Ricardo Muñoz Munguía

La herida tiene varios elementos de brillante filo que la hacen cada vez más amplia, sugiere no detenerse, se despliega de tal modo que parece abrir los cuerpos por completo, los que levantan su voz por encima de la vitrina que los sostiene/guarda la muerte con sus diversas formas de presentarse, mucho más allá de su figura literal; aquí, en este brillante trabajo poético que nos ocupa, es ver los surcos donde la sangre atraviesa los cuerpos, la memoria, el desencanto de la infancia ida, el hermano tan innegable de enorme presencia, el alma capturada en la enramada, los sueños que como arañas atrapan para inmovilizar, los temores ajenos que se vuelven más nuestros, el instante de guitarras que alumbra precisamente el momento que no nos pertenece, y la casa, la de pasillos insomnes con flores/sombras que dibujan el jardín de la desesperanza, boca de la herida, hogar ubicado en la frontera del día y la noche, de paradójica fe que clama. “Oh, casa de los heridos,/ cuando en la hora del quebranto te visite,/ abre para mí los ojos llorosos de los iris,/ el puño de las anémonas,/ la boca de los anturios,/ el consuelo de la hortensia/ y del narciso.// Templo del instante florecido,/ devuélveme la mansa gracia/ de las fresias, la resignada belleza/ de la caléndula:/ sáname, recíbeme, resucítame”.

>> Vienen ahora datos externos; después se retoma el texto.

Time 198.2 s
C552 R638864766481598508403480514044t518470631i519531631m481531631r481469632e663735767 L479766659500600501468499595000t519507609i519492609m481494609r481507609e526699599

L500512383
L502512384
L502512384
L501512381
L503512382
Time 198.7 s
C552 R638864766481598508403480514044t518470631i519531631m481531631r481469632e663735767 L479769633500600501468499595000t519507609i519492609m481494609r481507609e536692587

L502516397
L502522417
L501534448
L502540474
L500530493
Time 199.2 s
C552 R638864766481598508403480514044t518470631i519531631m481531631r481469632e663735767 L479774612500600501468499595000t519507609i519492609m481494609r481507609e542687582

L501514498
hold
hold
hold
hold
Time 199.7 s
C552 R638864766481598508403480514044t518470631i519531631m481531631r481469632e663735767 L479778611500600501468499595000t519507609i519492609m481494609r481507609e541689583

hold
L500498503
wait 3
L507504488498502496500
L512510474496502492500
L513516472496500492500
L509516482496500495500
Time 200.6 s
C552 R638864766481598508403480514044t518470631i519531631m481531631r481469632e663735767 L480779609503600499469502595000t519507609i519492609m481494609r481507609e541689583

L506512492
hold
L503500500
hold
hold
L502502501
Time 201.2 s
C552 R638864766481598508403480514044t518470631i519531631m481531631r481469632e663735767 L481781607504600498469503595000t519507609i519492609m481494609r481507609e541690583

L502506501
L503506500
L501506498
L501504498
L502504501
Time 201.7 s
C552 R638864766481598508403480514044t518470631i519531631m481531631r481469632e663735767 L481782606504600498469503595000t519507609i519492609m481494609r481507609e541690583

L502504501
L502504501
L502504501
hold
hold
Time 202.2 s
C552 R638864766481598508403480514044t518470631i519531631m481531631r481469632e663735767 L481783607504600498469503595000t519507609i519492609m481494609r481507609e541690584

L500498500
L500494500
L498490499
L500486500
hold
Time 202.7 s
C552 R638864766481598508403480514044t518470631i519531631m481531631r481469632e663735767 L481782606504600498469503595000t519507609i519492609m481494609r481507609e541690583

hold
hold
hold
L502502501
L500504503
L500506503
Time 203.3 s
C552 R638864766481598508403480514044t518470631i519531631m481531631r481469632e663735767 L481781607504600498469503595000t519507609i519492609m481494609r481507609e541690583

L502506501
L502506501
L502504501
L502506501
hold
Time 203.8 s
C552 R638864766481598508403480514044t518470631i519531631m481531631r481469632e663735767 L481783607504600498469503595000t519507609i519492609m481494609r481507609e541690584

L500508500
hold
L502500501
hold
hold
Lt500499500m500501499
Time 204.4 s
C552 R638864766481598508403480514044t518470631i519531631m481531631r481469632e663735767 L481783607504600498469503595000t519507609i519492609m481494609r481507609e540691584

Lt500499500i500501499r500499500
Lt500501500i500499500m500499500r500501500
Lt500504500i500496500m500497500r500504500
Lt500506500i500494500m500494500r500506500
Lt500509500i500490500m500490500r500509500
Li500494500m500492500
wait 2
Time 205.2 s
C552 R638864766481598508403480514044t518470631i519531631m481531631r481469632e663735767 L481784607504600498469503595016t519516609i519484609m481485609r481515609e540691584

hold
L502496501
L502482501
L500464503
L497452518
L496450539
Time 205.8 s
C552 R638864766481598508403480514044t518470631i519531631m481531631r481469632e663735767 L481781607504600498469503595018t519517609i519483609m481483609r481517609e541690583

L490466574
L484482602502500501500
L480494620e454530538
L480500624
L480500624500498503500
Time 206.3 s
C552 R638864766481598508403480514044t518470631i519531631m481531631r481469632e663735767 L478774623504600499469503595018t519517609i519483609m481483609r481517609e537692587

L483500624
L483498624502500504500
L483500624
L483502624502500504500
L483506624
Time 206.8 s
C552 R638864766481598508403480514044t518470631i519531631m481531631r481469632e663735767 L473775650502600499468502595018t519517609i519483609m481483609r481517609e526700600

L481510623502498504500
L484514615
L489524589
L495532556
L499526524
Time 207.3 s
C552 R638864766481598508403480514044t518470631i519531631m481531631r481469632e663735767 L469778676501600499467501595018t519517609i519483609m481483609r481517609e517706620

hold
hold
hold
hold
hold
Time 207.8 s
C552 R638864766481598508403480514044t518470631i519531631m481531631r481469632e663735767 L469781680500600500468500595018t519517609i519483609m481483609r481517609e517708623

La escritora María Rivera (Ciudad de México, 1971) ha obtenido, entre otros, el Premio Nacional de Poesía Aguascalientes por su libro Hay batallas y actualmente es miembro del Sistema Nacional de Creadores de Arte de México. A su obra se enlista el breve volumen La casa de los heridos (Parentalia, México, 2017), en el que se unen varios elementos que por igual son esencia del trabajo conjunto de Rivera. No puedo soslayar la mención de que estos poemas se dejan ver a medias, es decir, un sabor incompleto del completísimo nombre que enmarca esta plaquette, que apenas permiten mostrar la entrada a una casa enorme, donde la herida continúa, ¿continúa? Sin embargo, los versos encumbran ese sitio de dolor, del que se encarga la fuerza de la tinta de la poeta, quien desbroza el camino de voces para hacerlas llegar a la página “—No escribimos poemas/ sobre las víctimas sino sobre hechos— los labios/ de la herida floreados, su belleza/ prestigiosa, dije, mientras pensaba en la nieve/ disipándose, extinguiendo/ la mano leve del poema donde pasan cosas/ rebosantes de tiempo: su fulgor// hundiéndose en los hechos: estética”. Así, el cuerpo del poema muestra la caricia, serie de imágenes que irrumpen el placer de la fiesta con el gozo del correr de la palabra, hasta arribar al templo de la sangre más nuestra, escritura de sangre.